Converting c4ai-command-r-v01 model fails due to missing "trust_remote_code=True" in _set_vocab_gpt2

Open countzero opened this issue 1 year ago • 0 comments

Defect

In llama.cpp b2450 the package transformers 4.38.2 throws an exception when trying to convert the c4ai-command-r-v01 model.

Steps to reproduce

Download https://huggingface.co/CohereForAI/c4ai-command-r-v01
Execute the following in the llama.cpp working directory:

python .\convert-hf-to-gguf.py --outfile "./models/c4ai-command-r-v01.gguf" "path/to/repository"

Error message

Loading model: c4ai-command-r-v01
gguf: This GGUF file is for Little Endian only
Set model parameters
Set model tokenizer
Traceback (most recent call last):
  File "%USERPROFILE%\miniconda3\envs\llama.cpp\lib\site-packages\transformers\dynamic_module_utils.py", line 595, in resolve_trust_remote_code
    signal.signal(signal.SIGALRM, _raise_timeout_error)
AttributeError: module 'signal' has no attribute 'SIGALRM'. Did you mean: 'SIGABRT'?

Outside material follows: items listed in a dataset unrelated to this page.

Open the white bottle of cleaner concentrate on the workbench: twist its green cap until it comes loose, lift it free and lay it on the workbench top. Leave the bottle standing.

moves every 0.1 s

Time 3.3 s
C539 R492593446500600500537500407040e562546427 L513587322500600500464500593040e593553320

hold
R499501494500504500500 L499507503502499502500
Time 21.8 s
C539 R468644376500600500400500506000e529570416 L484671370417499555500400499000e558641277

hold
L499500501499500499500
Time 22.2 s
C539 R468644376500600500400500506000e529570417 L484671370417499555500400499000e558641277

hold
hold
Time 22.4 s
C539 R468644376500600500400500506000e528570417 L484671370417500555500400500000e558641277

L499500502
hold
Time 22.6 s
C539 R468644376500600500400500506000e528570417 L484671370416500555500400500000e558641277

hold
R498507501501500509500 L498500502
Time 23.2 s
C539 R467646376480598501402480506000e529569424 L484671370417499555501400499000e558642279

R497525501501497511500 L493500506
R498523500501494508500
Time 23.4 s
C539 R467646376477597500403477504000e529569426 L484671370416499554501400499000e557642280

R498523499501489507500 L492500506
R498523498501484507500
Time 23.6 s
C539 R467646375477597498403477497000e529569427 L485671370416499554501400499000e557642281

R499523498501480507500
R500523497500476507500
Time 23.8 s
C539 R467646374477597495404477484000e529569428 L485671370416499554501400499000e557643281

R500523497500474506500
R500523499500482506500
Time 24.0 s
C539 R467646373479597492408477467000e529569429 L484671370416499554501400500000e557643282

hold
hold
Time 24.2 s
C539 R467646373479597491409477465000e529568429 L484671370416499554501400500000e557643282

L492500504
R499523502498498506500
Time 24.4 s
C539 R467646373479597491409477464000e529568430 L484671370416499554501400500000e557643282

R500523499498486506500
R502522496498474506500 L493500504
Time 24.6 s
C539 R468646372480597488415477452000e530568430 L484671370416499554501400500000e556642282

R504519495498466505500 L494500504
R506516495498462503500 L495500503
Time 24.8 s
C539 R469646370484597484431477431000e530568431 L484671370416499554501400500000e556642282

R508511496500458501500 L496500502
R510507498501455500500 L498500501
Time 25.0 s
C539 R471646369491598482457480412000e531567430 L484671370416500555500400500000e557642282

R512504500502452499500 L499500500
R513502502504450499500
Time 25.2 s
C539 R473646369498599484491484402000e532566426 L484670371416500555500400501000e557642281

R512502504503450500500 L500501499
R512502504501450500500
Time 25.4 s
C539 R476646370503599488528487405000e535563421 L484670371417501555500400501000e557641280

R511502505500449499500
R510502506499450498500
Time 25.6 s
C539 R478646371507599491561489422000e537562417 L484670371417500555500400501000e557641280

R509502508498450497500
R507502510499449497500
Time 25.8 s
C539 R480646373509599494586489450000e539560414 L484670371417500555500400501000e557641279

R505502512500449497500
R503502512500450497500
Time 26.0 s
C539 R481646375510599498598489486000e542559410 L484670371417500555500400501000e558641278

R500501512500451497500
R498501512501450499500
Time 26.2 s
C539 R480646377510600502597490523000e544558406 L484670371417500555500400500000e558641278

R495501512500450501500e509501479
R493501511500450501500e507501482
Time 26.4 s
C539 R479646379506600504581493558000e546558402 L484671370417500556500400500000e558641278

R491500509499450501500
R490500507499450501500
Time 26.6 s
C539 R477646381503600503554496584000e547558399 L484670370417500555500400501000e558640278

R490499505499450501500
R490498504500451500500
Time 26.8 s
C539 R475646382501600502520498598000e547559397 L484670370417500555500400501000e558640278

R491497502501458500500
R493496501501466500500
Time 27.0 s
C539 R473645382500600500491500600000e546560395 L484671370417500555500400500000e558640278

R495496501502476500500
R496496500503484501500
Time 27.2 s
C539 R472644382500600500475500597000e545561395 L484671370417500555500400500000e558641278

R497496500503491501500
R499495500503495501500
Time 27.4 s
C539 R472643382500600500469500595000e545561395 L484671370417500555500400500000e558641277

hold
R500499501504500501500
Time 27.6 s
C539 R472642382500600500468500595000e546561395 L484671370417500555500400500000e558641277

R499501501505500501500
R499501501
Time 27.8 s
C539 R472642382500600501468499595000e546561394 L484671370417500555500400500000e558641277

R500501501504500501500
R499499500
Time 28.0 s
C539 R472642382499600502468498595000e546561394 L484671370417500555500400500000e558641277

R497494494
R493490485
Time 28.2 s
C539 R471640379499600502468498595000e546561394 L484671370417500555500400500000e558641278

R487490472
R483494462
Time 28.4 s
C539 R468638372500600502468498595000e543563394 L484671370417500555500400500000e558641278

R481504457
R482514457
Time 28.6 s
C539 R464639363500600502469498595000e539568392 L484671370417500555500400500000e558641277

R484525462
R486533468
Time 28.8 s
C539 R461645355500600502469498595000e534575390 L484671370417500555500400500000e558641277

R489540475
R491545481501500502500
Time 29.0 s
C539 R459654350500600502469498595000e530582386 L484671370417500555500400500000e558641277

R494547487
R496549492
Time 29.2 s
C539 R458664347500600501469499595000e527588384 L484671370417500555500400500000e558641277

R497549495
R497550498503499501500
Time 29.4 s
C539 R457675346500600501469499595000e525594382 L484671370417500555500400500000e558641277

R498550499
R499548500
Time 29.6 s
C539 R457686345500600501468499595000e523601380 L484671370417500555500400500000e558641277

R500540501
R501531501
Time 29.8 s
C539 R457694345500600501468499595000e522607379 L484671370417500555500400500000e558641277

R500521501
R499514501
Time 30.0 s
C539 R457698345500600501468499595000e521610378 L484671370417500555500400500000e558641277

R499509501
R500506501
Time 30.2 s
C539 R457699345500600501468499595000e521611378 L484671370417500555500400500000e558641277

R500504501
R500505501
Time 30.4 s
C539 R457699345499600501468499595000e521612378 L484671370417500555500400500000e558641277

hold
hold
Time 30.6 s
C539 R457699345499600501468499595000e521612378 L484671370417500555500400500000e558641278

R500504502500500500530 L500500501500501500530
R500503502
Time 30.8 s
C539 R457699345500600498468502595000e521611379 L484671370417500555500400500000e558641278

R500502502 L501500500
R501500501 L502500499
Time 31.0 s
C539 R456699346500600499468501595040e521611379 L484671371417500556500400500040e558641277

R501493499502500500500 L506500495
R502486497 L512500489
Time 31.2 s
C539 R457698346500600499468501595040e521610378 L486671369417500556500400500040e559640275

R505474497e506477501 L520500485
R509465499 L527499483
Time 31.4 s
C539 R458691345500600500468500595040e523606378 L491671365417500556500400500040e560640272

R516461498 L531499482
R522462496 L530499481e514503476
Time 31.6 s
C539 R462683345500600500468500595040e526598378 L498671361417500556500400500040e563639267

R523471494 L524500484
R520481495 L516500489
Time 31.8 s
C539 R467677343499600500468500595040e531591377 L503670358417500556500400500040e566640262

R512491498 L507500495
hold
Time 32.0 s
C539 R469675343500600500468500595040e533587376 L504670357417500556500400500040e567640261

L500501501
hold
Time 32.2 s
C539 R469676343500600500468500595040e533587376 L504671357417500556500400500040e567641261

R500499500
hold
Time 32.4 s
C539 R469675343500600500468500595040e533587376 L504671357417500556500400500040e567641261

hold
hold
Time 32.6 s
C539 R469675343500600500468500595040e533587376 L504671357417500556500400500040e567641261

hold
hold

During handling of the above exception, another exception occurred:

Traceback (most recent call last):
  File "D:\Arbeit\windows_llama.cpp\vendor\llama.cpp\convert-hf-to-gguf.py", line 2073, in <module>
    main()
  File "D:\Arbeit\windows_llama.cpp\vendor\llama.cpp\convert-hf-to-gguf.py", line 2060, in main
    model_instance.set_vocab()
  File "D:\Arbeit\windows_llama.cpp\vendor\llama.cpp\convert-hf-to-gguf.py", line 73, in set_vocab
    self._set_vocab_gpt2()
  File "D:\Arbeit\windows_llama.cpp\vendor\llama.cpp\convert-hf-to-gguf.py", line 226, in _set_vocab_gpt2
    tokenizer = AutoTokenizer.from_pretrained(dir_model)
  File "%USERPROFILE%\miniconda3\envs\llama.cpp\lib\site-packages\transformers\models\auto\tokenization_auto.py", line 797, in from_pretrained
    trust_remote_code = resolve_trust_remote_code(
  File "%USERPROFILE%\miniconda3\envs\llama.cpp\lib\site-packages\transformers\dynamic_module_utils.py", line 611, in resolve_trust_remote_code
    raise ValueError(
ValueError: The repository for D:\Arbeit\windows_manage_large_language_models\source\c4ai-command-r-v01 contains custom code which must be executed to correctly load the model. You can inspect the repository content at https://hf.co/D:\Arbeit\windows_manage_large_language_models\source\c4ai-command-r-v01.
Please pass the argument `trust_remote_code=True` to allow custom code to be run.

Workaround

Adding the trust_remote_code=True argument to the from_pretrained function call in https://github.com/ggerganov/llama.cpp/blob/b2450/convert-hf-to-gguf.py#L226 fixes the issue:

tokenizer = AutoTokenizer.from_pretrained(dir_model, trust_remote_code=True)

Question

Why is remote code trusted for _set_vocab_qwen, but not for _set_vocab_gpt2?

Kontext

https://huggingface.co/docs/transformers/model_doc/auto#transformers.AutoModelForPreTraining.from_pretrained.trust_remote_code

Mar 18 '24 10:03 countzero